OP Bancorp’s non-performing loans were well covered at the end of March 2022. Non-performing loans represented 0.20% of total loans, while provisions represented 1.17% of total loans at the end of the first quarter, as mentioned in the presentation. Because of the large cushion, I’m not too concerned that high interest rates and the threat of recession will drive up funding costs significantly. In my view, provisioning will likely only be slightly higher than normal for the remainder of this year. Large loan additions will likely further increase the provisioning for expected loan losses.

Overall, I expect OP Bancorp to report a net provision charge of 0.17% of total loans in 2022. In comparison, the net provision charge averaged 0.15% of total loans from 2017 to 2019.

Profits are expected to increase by 21%

Large loan additions in 2022 will likely be the main driver of earnings growth. In addition, the planned expansion of margins will increase the bottom line. On the other hand, slightly higher than normal provision charges will likely limit earnings growth. Overall, I expect OP Bancorp to report earnings of $2.28 per share for 2022, up 21% year-over-year. The following table shows my income statement estimates.

EX18 FY19 FY20 FY21 FY22E
income statement
Net interest income 41 44 45 61 75
Allowance for loan losses 1 1 6 1 3
Non-interest income 9 11 11 16 17
Non-interest charges 30 33 32 36 40
Net income – Common Sh. 14 16 13 29 35
BPA – Diluted ($) 0.89 1.03 0.85 1.88 2.28

Source: SEC filings, earnings releases, author’s estimates

(In millions of dollars, unless otherwise indicated)

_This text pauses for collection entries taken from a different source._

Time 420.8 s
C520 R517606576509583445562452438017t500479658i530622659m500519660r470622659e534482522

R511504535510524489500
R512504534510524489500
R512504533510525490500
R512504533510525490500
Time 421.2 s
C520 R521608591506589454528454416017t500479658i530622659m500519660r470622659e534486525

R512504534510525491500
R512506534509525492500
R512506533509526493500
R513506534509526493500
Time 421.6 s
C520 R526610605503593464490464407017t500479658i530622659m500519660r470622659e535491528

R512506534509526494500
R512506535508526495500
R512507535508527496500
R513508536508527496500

Actual earnings may differ materially from estimates due to the risks and uncertainties associated with inflation and, therefore, the timing and magnitude of interest rate increases. Also, the threat of a recession may increase the provisioning of expected loan losses beyond my expectations. The new Omicron sub-variant should also be watched.

Adopt a shopping note

OP Bancorp offers a dividend yield of 3.8% at the current quarterly dividend rate of $0.10 per share. Earnings and dividend estimates suggest a payout ratio of 17.6% for 2022, which is close to the three-year average of 23.0%. Therefore, I do not expect an increase in the level of dividends.

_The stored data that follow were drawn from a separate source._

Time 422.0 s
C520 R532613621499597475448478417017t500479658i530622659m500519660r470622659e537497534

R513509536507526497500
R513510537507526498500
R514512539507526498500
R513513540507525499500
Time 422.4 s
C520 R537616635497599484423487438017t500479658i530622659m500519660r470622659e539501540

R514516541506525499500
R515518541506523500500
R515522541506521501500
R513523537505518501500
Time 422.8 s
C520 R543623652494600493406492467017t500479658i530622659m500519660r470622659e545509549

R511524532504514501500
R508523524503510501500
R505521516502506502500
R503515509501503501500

I use historical price/accounting tangible (“P/TB”) and price/earnings (“P/E”) multiples to value OP Bancorp. The stock has traded at an average P/TB ratio of 0.94 in the past, as shown below.

FY19 FY20 FY21 Medium
T. Book value per share ($) 8.8 9.4 10.9
Average market price ($) 9.5 7.2 10.5
Historical P/TB 1.08x 0.77x 0.96x 0.94x
Source: Company Financials, Yahoo Finance, Author’s Estimates

Multiplying the average P/TB multiple by the expected tangible book value per share of $12.3 yields a target price of $11.6 for the end of 2022. This price target implies an upside of 9.7% compared to the closing price on July 15. The following table shows the sensitivity of the target price to the P/TB ratio.

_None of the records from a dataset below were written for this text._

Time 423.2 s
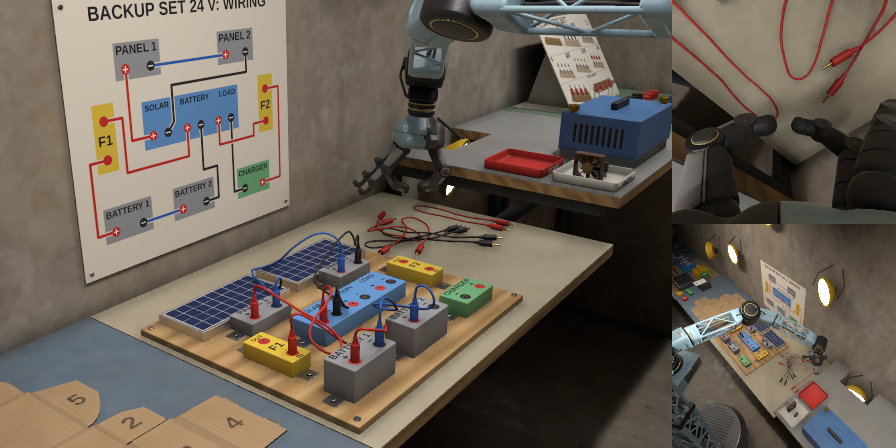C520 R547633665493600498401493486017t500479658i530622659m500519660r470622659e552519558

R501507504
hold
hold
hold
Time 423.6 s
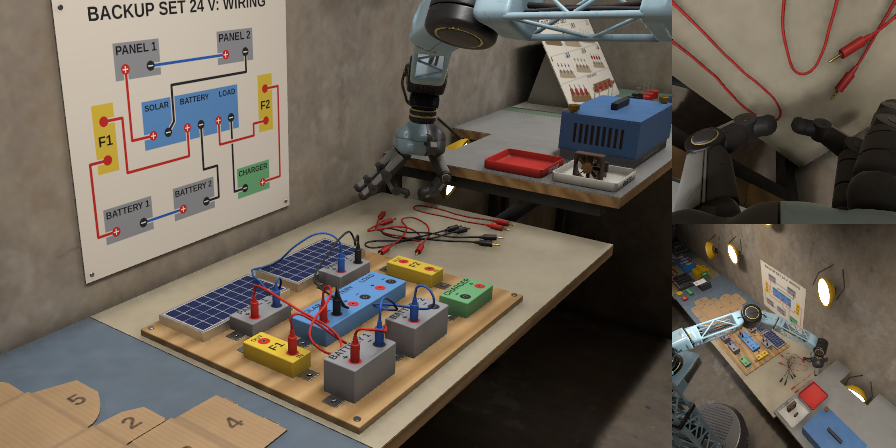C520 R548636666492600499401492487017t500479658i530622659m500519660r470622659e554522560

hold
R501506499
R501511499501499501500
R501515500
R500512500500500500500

Multiple P/TB 0.74x 0.84x 0.94x 1.04x 1.14x
TBVPS – Dec 2022 ($) 12.3 12.3 12.3 12.3 12.3
Target price ($) 9.1 10.3 11.6 12.8 14.0
Market price ($) 10.6 10.6 10.6 10.6 10.6
Up/(down) (13.7)% (2.0)% 9.7% 21.4% 33.1%
Source: Author’s estimates

The stock has traded at an average P/E ratio of around 7.8x in the past, as shown below.

FY19 FY20 FY21 Medium
Earnings per share ($) 1.03 0.85 1.88
Average market price ($) 9.5 7.2 10.5
Historical PER 9.3x 8.5x 5.6x 7.8x
Source: Company Financials, Yahoo Finance, Author’s Estimates

Multiplying the average P/E multiple with the expected earnings per share of $2.28 yields a price target of $17.8 for the end of 2022. This price target implies a 68.4% upside from at the closing price on July 15. The following table shows the sensitivity of the target price to the P/E ratio.

Multiple P/E 5.8x 6.8x 7.8x 8.8x 9.8x
EPS 2022 ($) 2.28 2.28 2.28 2.28 2.28
Target price ($) 13.2 15.5 17.8 20.0 22.3
Market price ($) 10.6 10.6 10.6 10.6 10.6
Up/(down) 25.2% 46.8% 68.4% 90.0% 111.6%
Source: Author’s estimates

An equal weighting of the target prices from the two valuation methods gives a target price of $14.7, implying a 39.1% upside from the current market price. Adding the forward dividend yield gives an expected total return of 42.9%. Therefore, I adopt a buy rating on OP Bancorp.